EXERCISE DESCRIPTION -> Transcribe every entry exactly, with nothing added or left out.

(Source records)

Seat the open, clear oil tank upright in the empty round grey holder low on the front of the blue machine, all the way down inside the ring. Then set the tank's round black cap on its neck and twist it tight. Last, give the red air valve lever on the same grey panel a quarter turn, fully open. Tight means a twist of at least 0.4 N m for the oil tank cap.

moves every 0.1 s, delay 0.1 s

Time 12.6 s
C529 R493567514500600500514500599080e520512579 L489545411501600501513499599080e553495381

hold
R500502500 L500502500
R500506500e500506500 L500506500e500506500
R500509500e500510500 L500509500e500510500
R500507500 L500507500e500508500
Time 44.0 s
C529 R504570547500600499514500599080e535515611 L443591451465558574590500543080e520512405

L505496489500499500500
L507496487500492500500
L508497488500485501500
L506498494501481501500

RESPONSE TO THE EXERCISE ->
Seat the open, clear oil tank upright in the empty round grey holder low on the front of the blue machine, all the way down inside the ring. Then set the tank's round black cap on its neck and twist it tight. Last, give the red air valve lever on the same grey panel a quarter turn, fully open. Tight means a twist of at least 0.4 N m for the oil tank cap.

moves every 0.1 s, delay 0.1 s

Time 12.6 s
C529 R493567514500600500514500599080e520512579 L489545411501600501513499599080e553495381

hold
R500502500 L500502500
R500506500e500506500 L500506500e500506500
R500509500e500510500 L500509500e500510500
R500507500 L500507500e500508500
Time 44.0 s
C529 R504570547500600499514500599080e535515611 L443591451465558574590500543080e520512405

L505496489500499500500
L507496487500492500500
L508497488500485501500
L506498494501481501500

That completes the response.